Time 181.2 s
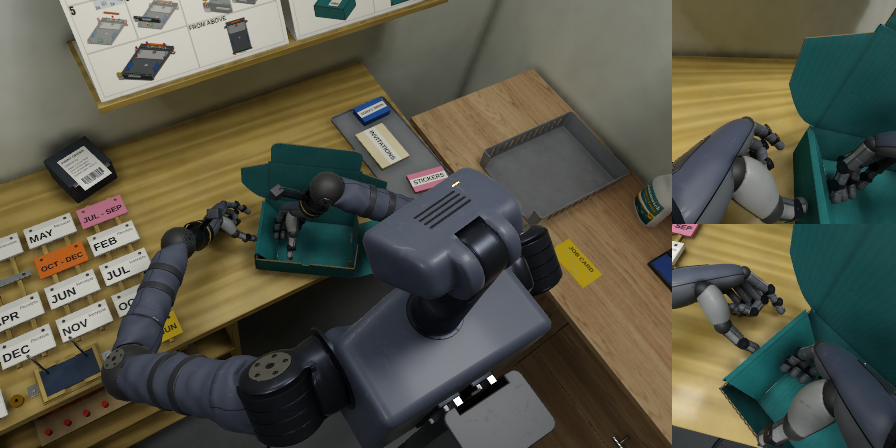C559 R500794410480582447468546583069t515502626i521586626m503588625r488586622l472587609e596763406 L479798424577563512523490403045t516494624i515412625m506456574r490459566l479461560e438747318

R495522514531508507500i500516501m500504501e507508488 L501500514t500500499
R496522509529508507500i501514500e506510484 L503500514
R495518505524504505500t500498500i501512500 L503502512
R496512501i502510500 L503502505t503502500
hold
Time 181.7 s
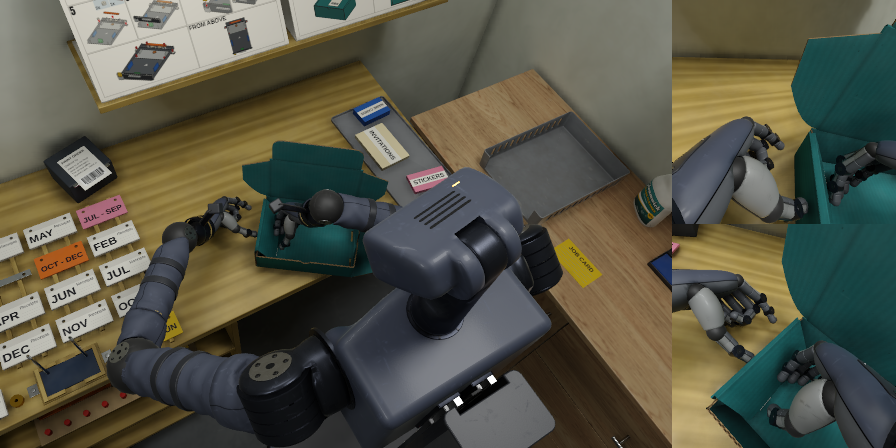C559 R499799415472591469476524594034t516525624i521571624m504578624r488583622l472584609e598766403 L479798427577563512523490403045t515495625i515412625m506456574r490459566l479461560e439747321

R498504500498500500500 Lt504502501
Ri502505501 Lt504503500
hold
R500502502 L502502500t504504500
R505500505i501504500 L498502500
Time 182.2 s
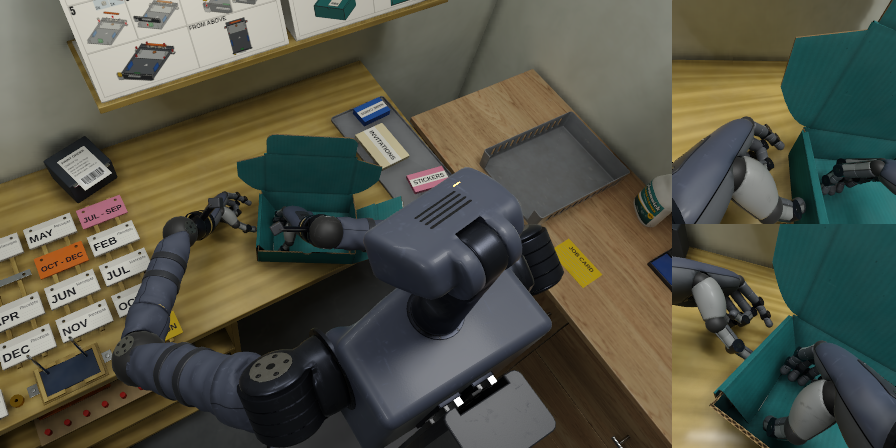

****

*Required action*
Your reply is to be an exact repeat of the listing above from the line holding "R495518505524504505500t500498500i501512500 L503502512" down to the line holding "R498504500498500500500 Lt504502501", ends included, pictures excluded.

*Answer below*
R495518505524504505500t500498500i501512500 L503502512
R496512501i502510500 L503502505t503502500
hold
Time 181.7 s
C559 R499799415472591469476524594034t516525624i521571624m504578624r488583622l472584609e598766403 L479798427577563512523490403045t515495625i515412625m506456574r490459566l479461560e439747321

R498504500498500500500 Lt504502501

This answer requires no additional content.